TRANSFER TO INVESTOR EDUCATION AND PROTECTION FUND
The members of the Company are informed that the dividends that remain unpaid/unclaimed for a period of 7 (seven) years from the date of transfer to the Unpaid / Unclaimed dividend account are required to be transferred to the account of the Investor Education & Protection Fund (IEPF) Authority established by the Central Government. Accordingly, during the financial year under review, the Company transferred Unclaimed dividend amounting to Rs. 1,69,129/- lying with the Company for a period of seven years pertaining to the financial year ended on 31st March 2016.
The members of the Company are also informed that as per the provisions introduced in the year 2016, underlying equity shares on which dividend remain Unpaid/Unclaimed for a period of 7 (seven) consecutive years are required to be transferred to the Investor Education & Protection Fund (IEPF) Authority established by the Central Government.
Pursuant to section 124(6) of the Companies Act, 2013, your company has transferred 10753 shares to Investor Education and Protection Fund Authority.
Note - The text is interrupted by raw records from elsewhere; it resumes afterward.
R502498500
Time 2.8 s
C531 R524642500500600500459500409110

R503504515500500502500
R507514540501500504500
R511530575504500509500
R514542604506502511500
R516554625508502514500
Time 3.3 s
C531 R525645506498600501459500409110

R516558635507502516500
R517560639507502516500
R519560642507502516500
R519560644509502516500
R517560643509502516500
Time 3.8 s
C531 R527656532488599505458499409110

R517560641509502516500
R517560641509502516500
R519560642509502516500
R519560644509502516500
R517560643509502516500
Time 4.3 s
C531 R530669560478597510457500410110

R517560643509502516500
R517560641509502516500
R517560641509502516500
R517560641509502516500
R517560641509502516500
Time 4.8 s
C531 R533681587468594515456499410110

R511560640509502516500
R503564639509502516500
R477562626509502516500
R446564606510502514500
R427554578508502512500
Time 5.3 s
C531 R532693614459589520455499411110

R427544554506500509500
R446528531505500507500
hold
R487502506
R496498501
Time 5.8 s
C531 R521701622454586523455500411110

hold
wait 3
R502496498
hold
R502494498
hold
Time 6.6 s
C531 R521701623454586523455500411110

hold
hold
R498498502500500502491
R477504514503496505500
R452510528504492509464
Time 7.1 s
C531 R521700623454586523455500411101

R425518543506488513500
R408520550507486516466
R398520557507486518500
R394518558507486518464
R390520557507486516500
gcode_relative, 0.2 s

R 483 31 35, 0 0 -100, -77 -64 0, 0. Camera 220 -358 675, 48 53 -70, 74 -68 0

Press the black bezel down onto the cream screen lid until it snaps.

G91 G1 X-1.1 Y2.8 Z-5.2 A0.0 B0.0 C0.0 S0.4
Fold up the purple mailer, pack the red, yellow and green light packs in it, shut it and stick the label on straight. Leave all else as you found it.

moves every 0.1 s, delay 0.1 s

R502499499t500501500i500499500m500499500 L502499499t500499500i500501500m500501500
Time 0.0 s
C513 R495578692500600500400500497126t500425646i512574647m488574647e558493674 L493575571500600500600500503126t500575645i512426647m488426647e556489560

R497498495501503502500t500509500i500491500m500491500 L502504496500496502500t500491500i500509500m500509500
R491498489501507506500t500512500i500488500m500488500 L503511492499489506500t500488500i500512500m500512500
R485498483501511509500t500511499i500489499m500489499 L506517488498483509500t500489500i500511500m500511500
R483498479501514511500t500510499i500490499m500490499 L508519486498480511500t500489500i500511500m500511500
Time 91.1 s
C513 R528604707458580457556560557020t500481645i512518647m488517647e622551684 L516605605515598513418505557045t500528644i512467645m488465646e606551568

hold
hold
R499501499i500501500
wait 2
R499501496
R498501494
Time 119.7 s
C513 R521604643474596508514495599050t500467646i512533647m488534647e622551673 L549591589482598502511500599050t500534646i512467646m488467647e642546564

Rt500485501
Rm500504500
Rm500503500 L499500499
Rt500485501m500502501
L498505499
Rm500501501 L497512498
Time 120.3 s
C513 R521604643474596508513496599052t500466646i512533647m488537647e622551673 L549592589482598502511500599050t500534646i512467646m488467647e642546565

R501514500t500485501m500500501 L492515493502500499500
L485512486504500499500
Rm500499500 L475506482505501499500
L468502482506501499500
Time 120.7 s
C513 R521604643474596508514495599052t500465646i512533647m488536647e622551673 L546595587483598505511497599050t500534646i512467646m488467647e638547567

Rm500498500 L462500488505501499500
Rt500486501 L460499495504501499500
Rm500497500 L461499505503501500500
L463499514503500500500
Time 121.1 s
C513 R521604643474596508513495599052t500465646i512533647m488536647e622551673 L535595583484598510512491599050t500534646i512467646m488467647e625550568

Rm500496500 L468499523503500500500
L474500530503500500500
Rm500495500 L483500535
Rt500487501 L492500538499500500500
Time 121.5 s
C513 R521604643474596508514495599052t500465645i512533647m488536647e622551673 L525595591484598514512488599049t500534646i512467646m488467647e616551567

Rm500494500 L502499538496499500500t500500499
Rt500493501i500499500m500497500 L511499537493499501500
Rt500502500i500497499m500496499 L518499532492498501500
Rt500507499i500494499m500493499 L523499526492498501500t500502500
Dividend for the financial year ended March 31, 2017 and thereafter, which remain unpaid or unclaimed for a period of seven years from the date they became due for payment will be transferred by company to Investor Education & Protection Fund.
ENVIRONMENT
The Company is not involved in any type of hazardous activity to environment and does not discharge any trade e_uents (solid, liquid or gaseous) causing pollutions. As an environment conscious responsible corporate citizen, your Company has implemented GSCM (Green Supply Chain Management) standards and is ISO14001 certified holder. The Company has also achieved ISO 18001-OHSAS certification for occupational health and safety.
CORPORATE SOCIAL RESPONSIBILITY
The provision of section 135(1) of Companies Act 2013 i.e. Corporate Social Responsibility is not applicable on your company. Therefore your company has not constituted CSR committee for this.
ACKNOWLEDGEMENTS
Your Directors wish to place on record their appreciation for the valuable co-operation and assistance extended by Maruti Suzuki India Limited., Suzuki Motors Corporation, Japan, Government of India, Government of Haryana and the Company's bankers for their continued support and guidance. The Directors also commend the continuing commitment and dedication of the employees at all levels and are thankful to the shareholders for their continued patronage, trust and confidence in the Company.